The FactStore’s join keeps only the common part of the two entrances’ fact sets (types union, facts intersect). “join” is dataflow analysis’s idiom (the operation at a merge point), corresponding not to the type lattice’s join (upper bound) but to the fact lattice’s meet (common part). The Little volume combined an if’s result type with Type.union, but didn’t do join at the fact level. The Seasoned volume’s FactStore generalizes that.


6-6. Still immutable, still flow-sensitive

Section titled “6-6. Still immutable, still flow-sensitive”

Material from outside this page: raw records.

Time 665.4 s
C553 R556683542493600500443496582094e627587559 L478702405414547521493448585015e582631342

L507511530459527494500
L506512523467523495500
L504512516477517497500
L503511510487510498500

Even with all this added, the design’s core is the same as the Little volume:

  • Immutable: the FactStore, like Scope, is immutable. with_fact/invalidate return a new store. “What holds at which point” is traceable without destroying state.
  • Flow-sensitive: facts differ at each point of the program. The same x holds different facts inside and outside an if.
  • Narrowing only adds a fact: not type substitution but the addition of a fact (still Little Part 5 (Narrowing)‘s policy).

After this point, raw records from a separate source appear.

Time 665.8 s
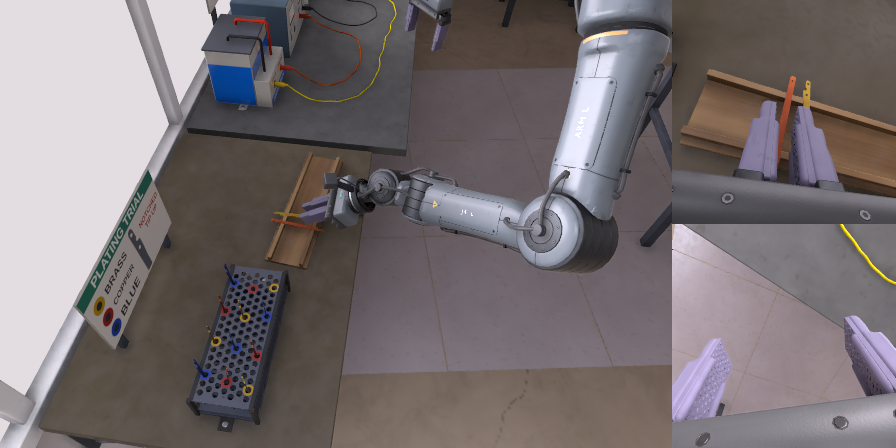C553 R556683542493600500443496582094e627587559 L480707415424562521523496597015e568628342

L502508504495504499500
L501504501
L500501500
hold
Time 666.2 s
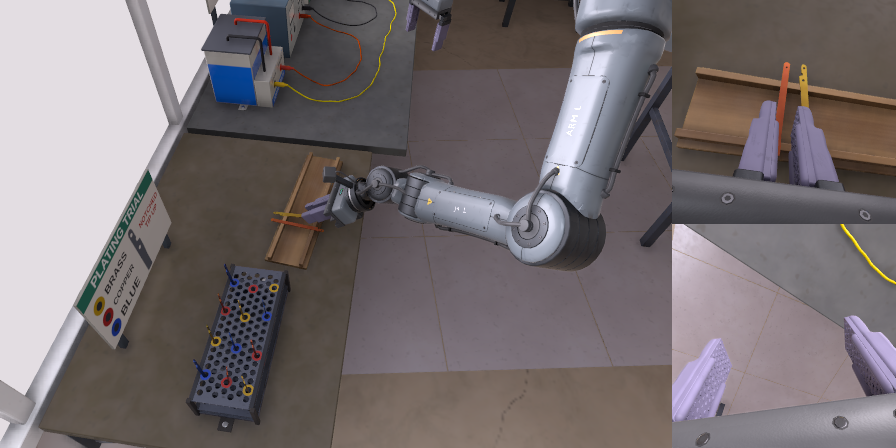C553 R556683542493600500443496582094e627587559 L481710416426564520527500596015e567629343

  • Generalize the type environment into a flow-sensitive set of facts = the FactStore.
  • Facts split into six buckets by the kind of subject, and split the timing of invalidation.
  • stability (lifetime): conservatively erase on reassignment, method call, escape. When in doubt, erase.
  • Closure capture: if a block writes the outer, invalidate the fact. Handling differs by how it’s called (immediate / deferred).
  • join: at a branch merge, keep only facts holding on both branches.
  • Immutable, flow-sensitive, “only adds a fact” — invariant from the Little volume.
  • The individual narrowing patterns (&&/||, regexp captures, refinement carriers, ivar unions, escaping blocks) are consolidated in appendix a2.
  1. Reassignment erases a fact: in examples/fact_invalidation.rb, state in which bucket and why x’s “non-nil” fact should be invalidated after x = nil; arr.each { |i| x = i } (local_binding or captured_local).
  2. Bucket-specified invalidation: in one sentence, why it’s safe for obj.mutate! to drop only obj’s object_content facts and keep local_binding (that obj is a User, etc.). And what goes wrong if you erase everything.
  3. Trace a join: after the merge of if cond; x=1 else x="a" end, what facts remain about x (the intersection of both branches)? If you kept “facts holding on one side” too, state why it becomes a false positive.

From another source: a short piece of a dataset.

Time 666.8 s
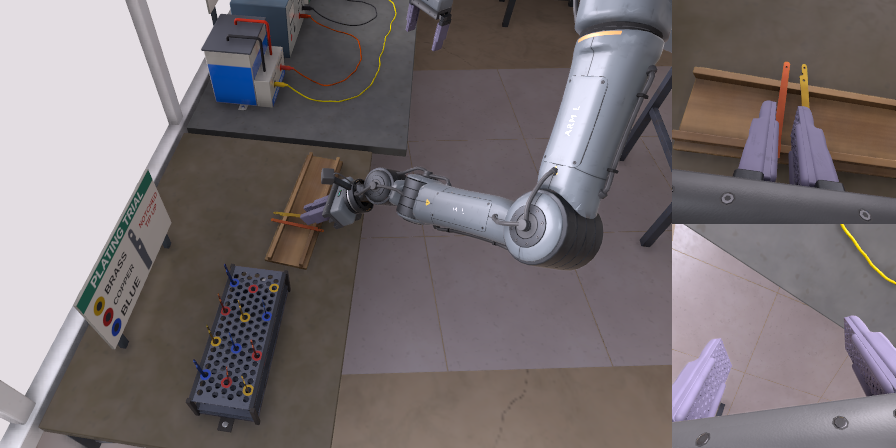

Next chapter (Part 7): so far we’ve stacked “when in doubt, erase” and “deliberately loosen.” Next chapter we take those head-on — soundness and normalization, and the four places Rigor makes deliberately unsound. We gather gradual’s two disciplines (consistency and guarantee) and “coinduction vs. budget” in one place, pairing with Seasoned Part 1’s bidirectional map.


This chapter’s design sketchexamples/fact_invalidation.rb (self-checks with ruby fact_invalidation.rb)

  1. Of the six buckets, local_binding/captured_local/object_content/global_storage/ relational split by “the subject a fact attaches to,” whereas dynamic_origin alone is a separate lineage “tracking the origin of untyped.” Note that its standing differs (it lines up as the sixth in the real spec too, but its role is separate).